Однажды «в Покровское приехал знакомый помещик с подростками-сыновьями. Вследствие этого уроки Митеньки и Петруши были прекращены: надо было занимать гостей. Мальчики ходили гулять очень степенно, без шалостей, так как уже не считали себя детьми. Полюбовались на фонтан, посидели в гроте и к чаю возвратились. Для молодых господ чай был сервирован отдельно от взрослых. Прислуживал им дядька. К чаю были поданы сдобные сухари из белой муки – по адресу гостей, и другие, из домашней пшеничной, – для своих. Но Митенька и Петруша, среди разговора, взяли и себе по два белых сухаря, как брали их гости. “Не из жадности, – уверяю, – говорил Петр Александрович, рассказывая впоследствии этот случай в нашем доме, – а потому что унизительно было показать гостям, что нам не дают есть того же, что им…” Дядька видел преступление и донес. По отъезде гостей обоих братьев поставили на три часа на колени, заставив их при этом держать по белому сухарю во рту. Все домочадцы ходили мимо и видели это. “Стыдно нам было, Машенька, убийственно стыдно. Сухари во рту тают, проглотить не смеем… А главное, – стыдно, – рассказывал с горьким выражением старик. – Ну, и обидно. Не маленькие ведь мы были… За что?”»[16]
Дети во время разговора с Александром Семеновичем стояли, вытянувшись по струнке. Когда он по утрам спускался вниз, они ожидали отца у нижней ступени лестницы и целовали простертые к ним отеческие руки. Встречая его из поездок, стояли у переднего входа с непокрытыми головами[17]
. В старости Александр Семенович признался: «Старших я держал строго – и проиграл, меньших баловал – и ничего не выиграл»[18].Старшие братья одно время лелеяли мечту о бегстве, но более рассудительный Митенька понимал невозможность этого и однажды на нетерпеливый вопрос Петруши быстро написал на оконном стекле: «От папеньки никуда не убежать»[19]
. В больших, темных глазах старшего брата глубоко таилась безнадежная грусть, «при виде которой чуткому человеку сделалось бы холодно».Скрытность и мучительный страх детей перед отцом простирались до такой степени, что они не смели сказать ему о самом необходимом. Однажды Дмитрий вместе с Александром Семеновичем купался в реке Талице и так остыл, что дрожал всем телом.

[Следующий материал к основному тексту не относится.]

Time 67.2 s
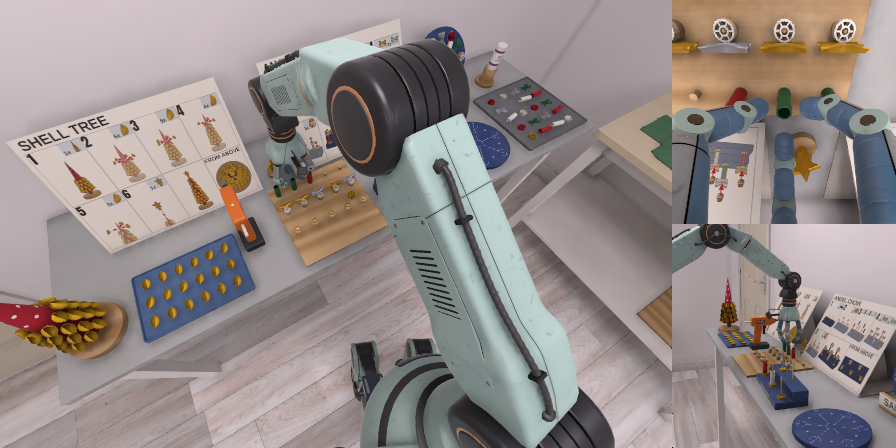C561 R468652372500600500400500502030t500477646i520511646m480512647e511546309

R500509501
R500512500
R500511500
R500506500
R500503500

Мальчик не только не посмел выйти на берег прежде отца, но даже сказать ему о своем желании. Это купание подорвало его здоровье на всю жизнь. Святитель Игнатий писал об этом случае из Пятигорска: «Я очень простудился лет двенадцати, купаясь в ключевой речке Талице, протекающей неподалеку от села Покровского, моего месторождения, в Грязовецком уезде. О простуде моей я боялся сказать кому следует, опасаясь взыскания. Но простуда была очень сильна, и я с того времени почувствовал, что мое здоровье и самые силы изменились»[20]
. Суровое воспитание выковало из младших Брянчаниновых людей высокой, строгой честности, с серьезным отношением к жизни: «Святые отцы утверждают, что только тот получит знание хорошо приказывать, кто предварительно приобрел знание повиноваться»[21].Александр Семенович постарался дать детям возможно более полное образование. Каждый день свежая тройка привозила из Вологды и увозила обратно после занятий лучших учителей Вологодской семинарии и гимназии. Два учителя постоянно жили в доме. Одним из них был талантливый студент семинарии Левитский, преподававший Закон Божий, о котором впоследствии епископ Игнатий всегда вспоминал с благодарностью. Отец обращал особенное внимание на способности и дарования детей, стараясь развивать природные таланты к музыке, живописи, литературным трудам. Самым одаренным ребенком был старший Дмитрий. После занятий науками он успевал учиться каллиграфии, рисованию, упражнялся в нотном пении и играл на скрипке, – ему все давалось легко. Отличали первенца особенная красота, изящество и благородство. Старший сын был любимцем матери.
Внешним воспитанием девочек занималась постоянно жившая в доме гувернантка француженка. Но основное влияние на формирование их юных сердец оказывала смиренная, кроткая, беззаветно преданная детям няня Ефимовна. В молодости она мечтала выйти замуж за любившего ее и любимого ею садовника Филадельфа, но барыня Софья Афанасьевна не представляла себе, что могла бы кому-то другому поручить детей и не позволила ей думать о замужестве. Ефимовна отдала своим питомцам всю нерастраченную, горячую любовь нежной, заботливой души. Дядька Доримедонт, которому было вменено в долг наблюдать за старшими мальчиками, исполнял свои обязанности честно. Он жалел братьев, плакал, но в ответ на просьбы умолчать об их проступках говорил одно: «Не могу». Действительно, он никогда не помышлял обмануть, хоть в мелочи, полностью доверявшего ему барина.